The current debate shows a blatant disregard for the facts about the UK’s languages and the people who speak them. It promotes the view that having many languages is a problem, and exposes speakers of other languages to potential discrimination and even abuse.

But there hasn’t been a single moment in history when Britain was monolingual. The 2011 census identified at least 104 languages other than English spoken in England and Wales by 4.2m people – 7.7% of the total population. Other sources put that number at 300.

These languages are spoken by both British and non-British people. Some, such as Lithuanian and Romanian, were brought over to the UK recently as part of the expansion of the EU. Others, such as Punjabi, Urdu and Bengali, were transplanted from parts of the former British Empire much earlier, in the 19th and 20th centuries. And there are also Britain’s indigenous languages (Angloromani, Cornish, Irish, Manx, Scots, Scottish Gaelic, Shelta, Welsh) that have been continuously spoken in the UK for many centuries, some of them since before the arrival of English. Multilingualism is part of this country’s past, its present and its future.

It has been repeatedly shown that speaking many languages has multiple benefits, not only for the personal well-being of multilingual speakers but also for the overall well-being of society in general.


Read more: Speaking in tongues: the many benefits of bilingualism


The UK’s languages are of great significance to their speakers, who view them as symbols of their identity. Marios, a 51-year-old British-born Greek Cypriot, who I spoke to as part of my current research on Cypriot Greek as a heritage and community language in London, told me:

I like speaking my language. I do not want to lose the Greek language because I think that, if I lose the language, I will not be Cypriot anymore.

Languages are also important for the UK’s minority ethnic communities on a collective level. They are points of reference to their histories as migrant groups or as indigenous populations of Britain. We should strive to protect and respect the symbolic value of multilingualism like we do with all other aspects of people’s identities.

Everyday discrimination

The notion that everyone in a given country must speak only one language is not only misguided, it is also potentially dangerous as it can motivate acts of discrimination and even abuse. It’s not uncommon to read news stories about people who have been singled out for speaking a language other than English in public or who have been told not to speak their native language at their workplace, especially after the Brexit referendum and the increase in racially-motivated hate crimes in the UK. It’s a matter of social justice and responsibility to make sure that these behaviours do not find any sort of ideological support in public discourse.

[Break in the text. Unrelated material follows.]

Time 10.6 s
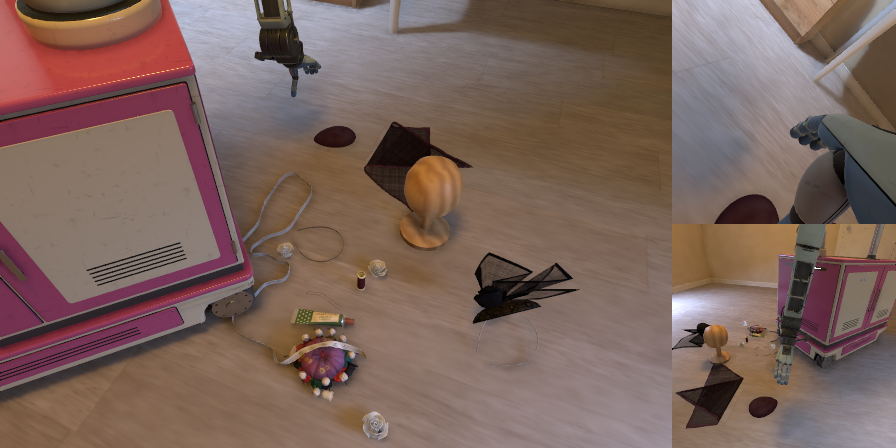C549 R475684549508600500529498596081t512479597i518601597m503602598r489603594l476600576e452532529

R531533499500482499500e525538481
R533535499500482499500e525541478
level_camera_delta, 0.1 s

Of course, speaking English affords people the possibility to harness the opportunities that life in the UK offers in a more direct and easy way. But there is also value in other languages as resources, skills, expressions of individual and community identity. Associating multilingualism with a lack of English and painting that association as a problem, and especially a problem much bigger than it actually is, is ill-informed and has potentially damaging implications for society cohesion and intercommunal understanding.

Setting a deadline by which everyone in the UK should speak English is impossible and would send the wrong messages about who we are as a country to people in Britain, both those who speak other languages and those who do not, and to the rest of the world.